When you buy goods or receive services in real life, a store or a service provider sometimes asks you to present your ID card or some proof documents in order to check your attribute. For example, a store offering alcoholic beverages needs to verify a date of birth described on a document issued by a trusted third party and confirm that you are of legal drinking age.
Similar to cases in real life, there are also cases in digital society that require proof of someone’s attributes. A set of statements about attributes is called a credential, and authenticating a client using a credential, including a digitally-formed one, is called attribute-based authentication.
In a conventional authentication scheme using ID cards, there are two well-known challenges to solve, as follows:
1. Strict Verification of Credentials
In the above example, a clerk in the store checks the ID card presented by the customer, and judges whether the customer can buy alcoholic beverages or not. However, it requires a high level of skill to verify the authenticity of the ID card in detail. It also takes a lot of time and money to perform the verification.

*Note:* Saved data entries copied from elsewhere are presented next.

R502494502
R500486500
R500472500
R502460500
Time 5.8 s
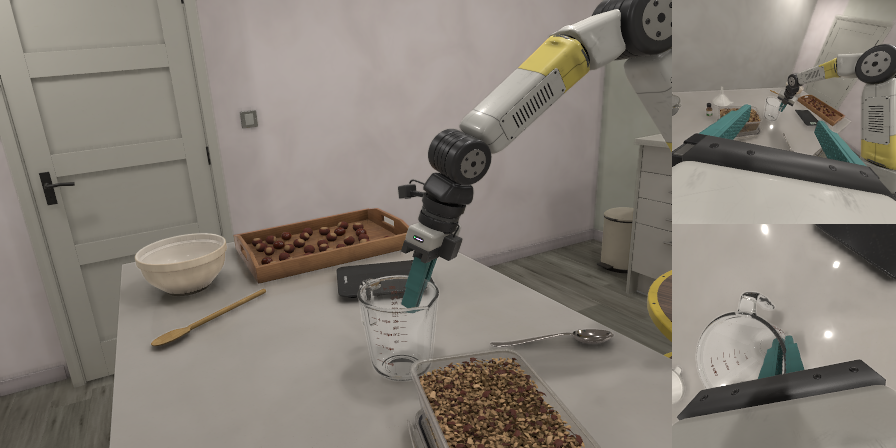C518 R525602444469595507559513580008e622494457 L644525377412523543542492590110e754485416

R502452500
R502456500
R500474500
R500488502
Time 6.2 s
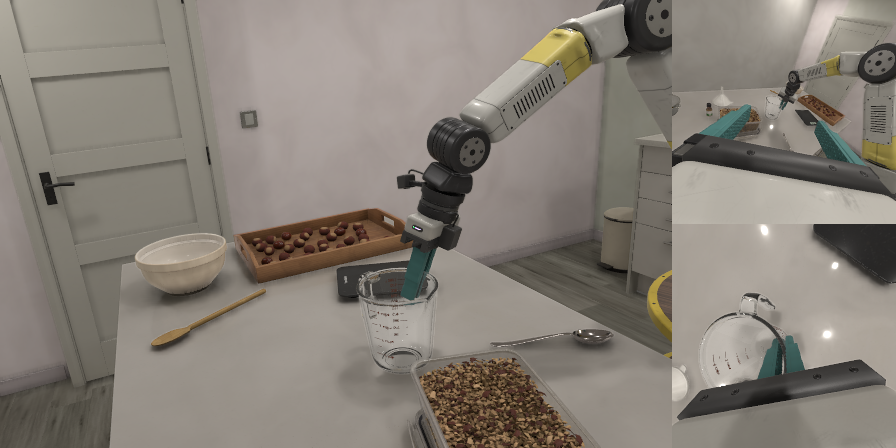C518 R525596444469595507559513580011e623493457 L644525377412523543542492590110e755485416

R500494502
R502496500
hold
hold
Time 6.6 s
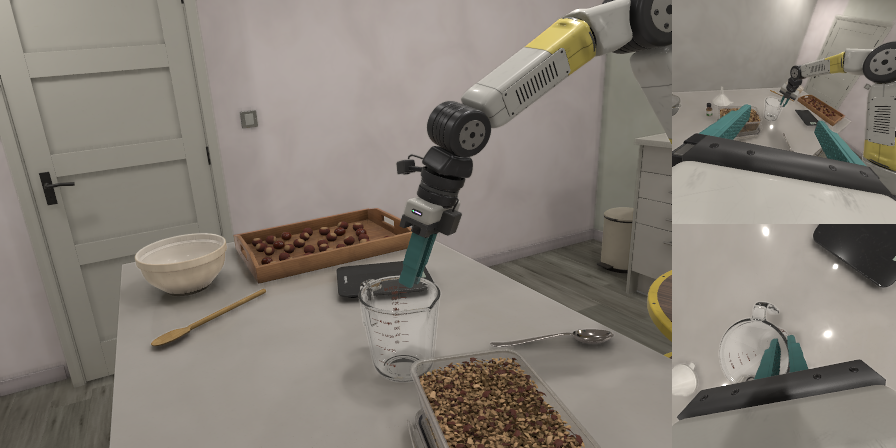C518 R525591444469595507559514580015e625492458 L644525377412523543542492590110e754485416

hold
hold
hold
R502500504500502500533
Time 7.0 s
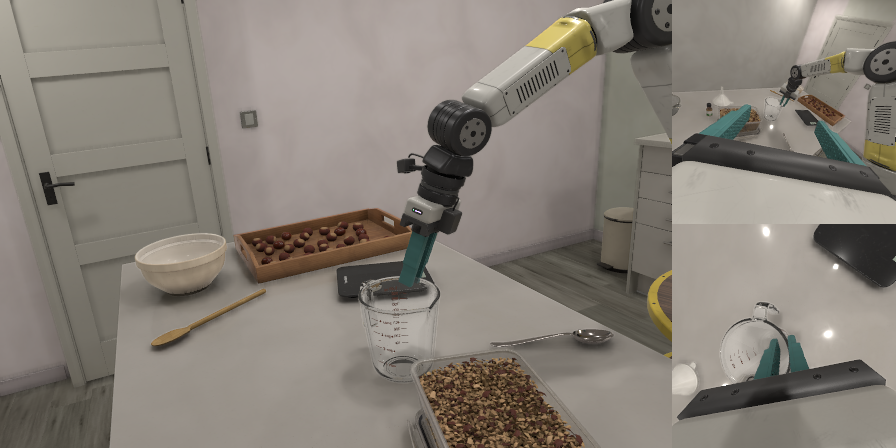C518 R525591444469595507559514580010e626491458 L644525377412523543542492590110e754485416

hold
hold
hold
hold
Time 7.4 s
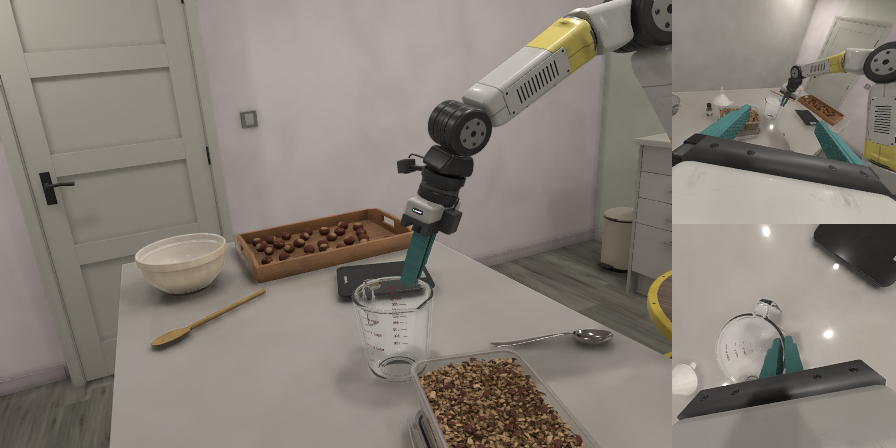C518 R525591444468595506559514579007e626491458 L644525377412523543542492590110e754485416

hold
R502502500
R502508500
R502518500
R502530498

2. Privacy-Preserving Verification of Credentials
As mentioned above, the clerk only needs to know the fact that the age of the customer is over the legal drinking age but does not need to know their date of birth. Besides the date of birth, a lot of personal information, such as an address, may be on the ID card. There is a risk of unintentionally disclosing unnecessary information to the clerk. In general, verification of credentials may potentially compromise a client's privacy if a verifier can obtain more information than necessary in the process.

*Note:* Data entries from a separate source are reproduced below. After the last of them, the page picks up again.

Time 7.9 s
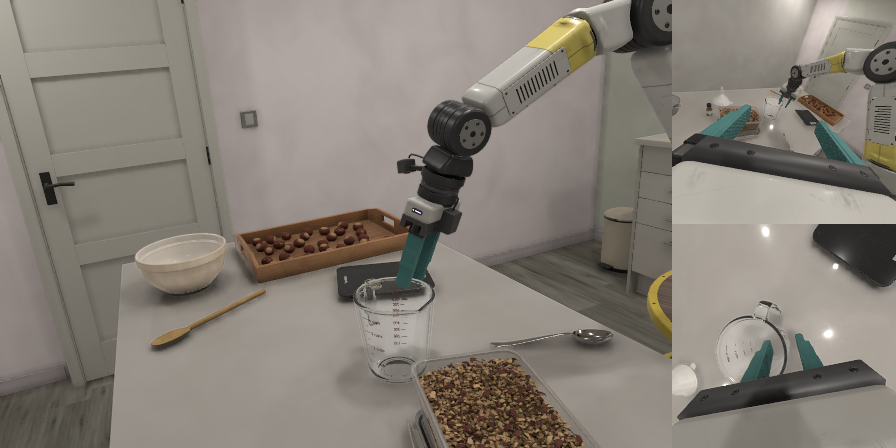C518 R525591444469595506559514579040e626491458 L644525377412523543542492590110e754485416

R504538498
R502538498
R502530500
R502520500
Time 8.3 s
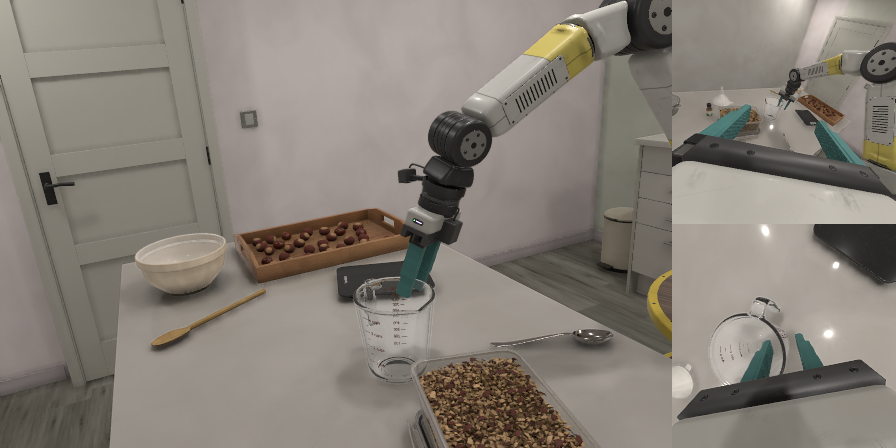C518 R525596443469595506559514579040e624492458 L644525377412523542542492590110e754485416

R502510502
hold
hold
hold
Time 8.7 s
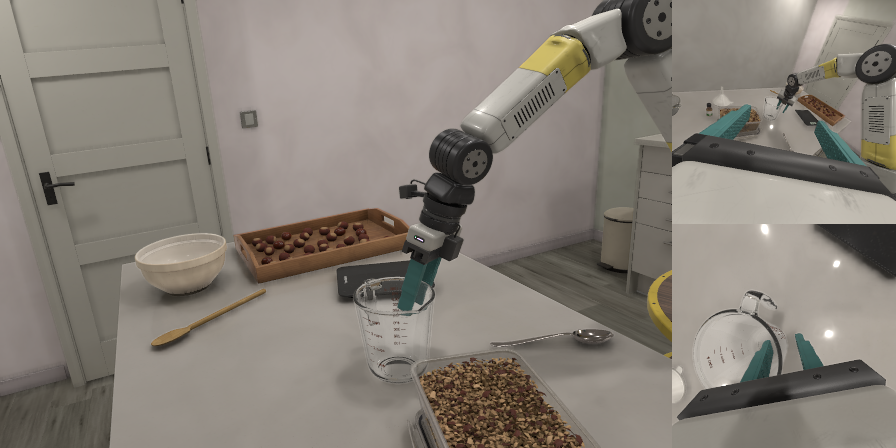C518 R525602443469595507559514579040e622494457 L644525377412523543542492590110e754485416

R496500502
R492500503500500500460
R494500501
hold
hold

In the case of cyberspace, e.g., the case of online shopping, the challenges of verifying credentials are more complicated because digital data can be easily forged, and it is easier to impersonate a user than in the real world. However, in recent years, new technologies have been developed to address the challenges of cyberspace.
Using tamper-proof devices such as smart cards is one of the options that can solve the first challenge, Strict Verification of Credentials, to some extent. When a verifier needs a client's credentials for the verification process, the verification software can obtain the client's tamper-proof credentials that are stored in a secure area of the client's device.
Another option is to use cryptographically signed credentials, which is a standard way to ensure verifiability of credentials. The new concept “Verifiable Credentials (VCs)” is attracting attention as a next-generation technology of credentials that has the potential to expand its use in the future.
VCs are digitally-formed credentials in cyberspace that have a similar concept to ID cards and certificates used in the real world. They have tamper-proof features, the same as smart cards and conventional digital certificates, which are verifiable by electronic devices. Moreover, they can apply selective disclosure methods, which enable a credential holder to disclose only necessary information to a verifier. For example, a holder can show only their date of birth and conceal any other information in their credentials. Selective disclosure methods are fundamental to enhancing a client's privacy.
Even if using selective disclosure, a credential holder must present a date of birth for a verifier to confirm that it meets the age limit. Under traditional system environments, a verifier needs to know a client's personal information in order to verify its authenticity, confirm that it meets some condition, and decide to provide goods or services. They cannot perform these procedures if the information is concealed. Thus, it was thought to be difficult to achieve both credential verification and privacy preservation at the same time. However, in recent years, the technology called “Zero Knowledge Proofs (ZKPs)” has built expectations that it will pave the way to solving the challenge. ZKPs are cryptographic primitives, which make it possible to prove the authenticity of a statement without revealing any information beyond the validity of the statement. For example, assuming that a client is 35 years old, lives in Tokyo, and knows their own secret password “Zh8oN17k”, by using ZKPs they can convince a verifier that statements such as “the client is over 20 years old”, “they live in the eastern area of Japan” and “they know the right secret” are true without revealing the above facts.
The basic theory of ZKPs was initially invented in the 1980s, and advanced theories and techniques have been developed since then. The development of theories and improvements in computational power have led to the practical application of this technology in a variety of applications. By combining it with VCs, it is possible to build an attribute-based authentication scheme that ensures privacy preservation.
These technologies are expected to be very useful to society and bring about new innovations, but there are still challenges to overcome for implementation and widespread use. We also need to consider various aspects, including legal regulations, requirements from society and the market, standardization, the restriction of hardware performance, and so on, in addition to the technological theories. The mission of our laboratory is to research technologies and apply them to our services in order to better contribute to society. Our team conducts research from a broad perspective, including not only theories and implementations of technologies, but also related social systems that are essential to building a trust infrastructure for digital society.